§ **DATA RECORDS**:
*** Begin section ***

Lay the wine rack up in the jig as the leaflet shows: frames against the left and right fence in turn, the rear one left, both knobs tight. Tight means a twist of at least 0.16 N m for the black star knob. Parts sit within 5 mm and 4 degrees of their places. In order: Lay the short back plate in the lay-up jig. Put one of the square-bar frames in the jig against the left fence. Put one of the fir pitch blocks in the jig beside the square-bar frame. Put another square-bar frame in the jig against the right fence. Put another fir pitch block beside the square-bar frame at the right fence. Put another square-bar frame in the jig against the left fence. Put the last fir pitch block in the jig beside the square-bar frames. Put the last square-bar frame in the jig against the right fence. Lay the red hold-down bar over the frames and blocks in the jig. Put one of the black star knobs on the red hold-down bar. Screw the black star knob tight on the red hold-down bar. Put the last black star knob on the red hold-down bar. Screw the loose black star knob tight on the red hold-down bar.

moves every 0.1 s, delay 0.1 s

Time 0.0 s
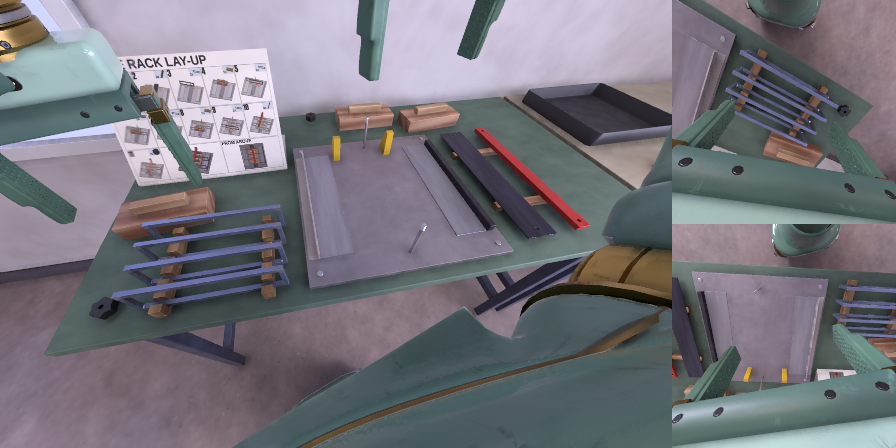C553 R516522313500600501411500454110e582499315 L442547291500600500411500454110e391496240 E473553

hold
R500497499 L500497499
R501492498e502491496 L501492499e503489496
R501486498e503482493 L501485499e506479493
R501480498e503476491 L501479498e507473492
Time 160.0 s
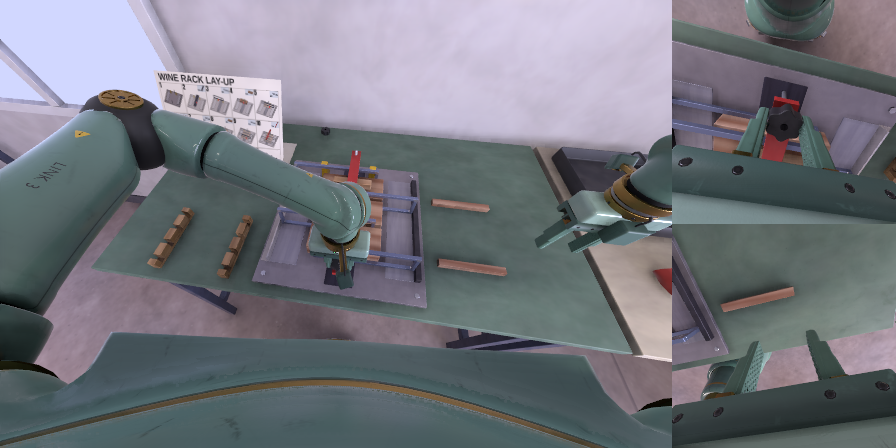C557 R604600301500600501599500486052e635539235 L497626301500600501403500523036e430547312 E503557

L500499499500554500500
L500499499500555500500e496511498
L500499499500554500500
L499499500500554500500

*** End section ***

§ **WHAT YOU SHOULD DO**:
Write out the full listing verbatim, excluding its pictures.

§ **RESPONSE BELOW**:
Lay the wine rack up in the jig as the leaflet shows: frames against the left and right fence in turn, the rear one left, both knobs tight. Tight means a twist of at least 0.16 N m for the black star knob. Parts sit within 5 mm and 4 degrees of their places. In order: Lay the short back plate in the lay-up jig. Put one of the square-bar frames in the jig against the left fence. Put one of the fir pitch blocks in the jig beside the square-bar frame. Put another square-bar frame in the jig against the right fence. Put another fir pitch block beside the square-bar frame at the right fence. Put another square-bar frame in the jig against the left fence. Put the last fir pitch block in the jig beside the square-bar frames. Put the last square-bar frame in the jig against the right fence. Lay the red hold-down bar over the frames and blocks in the jig. Put one of the black star knobs on the red hold-down bar. Screw the black star knob tight on the red hold-down bar. Put the last black star knob on the red hold-down bar. Screw the loose black star knob tight on the red hold-down bar.

moves every 0.1 s, delay 0.1 s

Time 0.0 s
C553 R516522313500600501411500454110e582499315 L442547291500600500411500454110e391496240 E473553

hold
R500497499 L500497499
R501492498e502491496 L501492499e503489496
R501486498e503482493 L501485499e506479493
R501480498e503476491 L501479498e507473492
Time 160.0 s
C557 R604600301500600501599500486052e635539235 L497626301500600501403500523036e430547312 E503557

L500499499500554500500
L500499499500555500500e496511498
L500499499500554500500
L499499500500554500500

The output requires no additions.